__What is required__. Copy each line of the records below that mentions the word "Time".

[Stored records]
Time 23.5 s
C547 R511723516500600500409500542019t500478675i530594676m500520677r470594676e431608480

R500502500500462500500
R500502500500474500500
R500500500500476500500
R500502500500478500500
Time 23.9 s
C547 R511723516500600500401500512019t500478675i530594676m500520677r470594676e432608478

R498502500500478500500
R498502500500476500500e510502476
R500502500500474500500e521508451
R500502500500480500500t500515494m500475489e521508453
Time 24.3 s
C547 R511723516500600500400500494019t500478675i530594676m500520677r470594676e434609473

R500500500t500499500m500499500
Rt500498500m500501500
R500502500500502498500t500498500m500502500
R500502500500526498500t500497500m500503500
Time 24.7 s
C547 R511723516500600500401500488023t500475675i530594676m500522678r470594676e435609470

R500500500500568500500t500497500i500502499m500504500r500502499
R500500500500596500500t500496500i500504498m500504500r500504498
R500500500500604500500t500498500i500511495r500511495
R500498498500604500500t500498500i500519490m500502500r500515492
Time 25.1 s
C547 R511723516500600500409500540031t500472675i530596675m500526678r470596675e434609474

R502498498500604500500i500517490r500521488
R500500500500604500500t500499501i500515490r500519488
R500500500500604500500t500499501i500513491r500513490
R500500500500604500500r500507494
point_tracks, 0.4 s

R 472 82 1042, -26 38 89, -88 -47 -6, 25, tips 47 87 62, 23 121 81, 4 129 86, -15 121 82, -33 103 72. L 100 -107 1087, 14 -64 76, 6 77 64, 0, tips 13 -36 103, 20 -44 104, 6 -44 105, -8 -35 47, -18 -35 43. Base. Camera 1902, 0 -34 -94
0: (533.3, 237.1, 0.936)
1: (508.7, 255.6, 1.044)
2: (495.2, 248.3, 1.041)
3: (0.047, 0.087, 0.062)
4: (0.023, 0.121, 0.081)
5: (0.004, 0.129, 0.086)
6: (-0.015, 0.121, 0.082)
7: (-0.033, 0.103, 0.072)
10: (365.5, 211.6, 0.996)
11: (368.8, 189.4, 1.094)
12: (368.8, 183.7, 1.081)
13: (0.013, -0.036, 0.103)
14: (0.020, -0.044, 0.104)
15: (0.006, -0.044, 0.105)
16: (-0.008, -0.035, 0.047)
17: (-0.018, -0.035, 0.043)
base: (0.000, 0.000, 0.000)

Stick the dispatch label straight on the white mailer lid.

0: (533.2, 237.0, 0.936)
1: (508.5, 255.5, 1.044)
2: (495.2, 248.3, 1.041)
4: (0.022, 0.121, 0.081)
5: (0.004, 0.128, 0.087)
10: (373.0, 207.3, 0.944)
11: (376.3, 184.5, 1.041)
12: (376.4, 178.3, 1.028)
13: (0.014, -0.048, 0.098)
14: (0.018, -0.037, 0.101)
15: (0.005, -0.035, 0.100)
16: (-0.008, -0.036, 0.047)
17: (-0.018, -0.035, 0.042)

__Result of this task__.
Time 23.5 s
Time 23.9 s
Time 24.3 s
Time 24.7 s
Time 25.1 s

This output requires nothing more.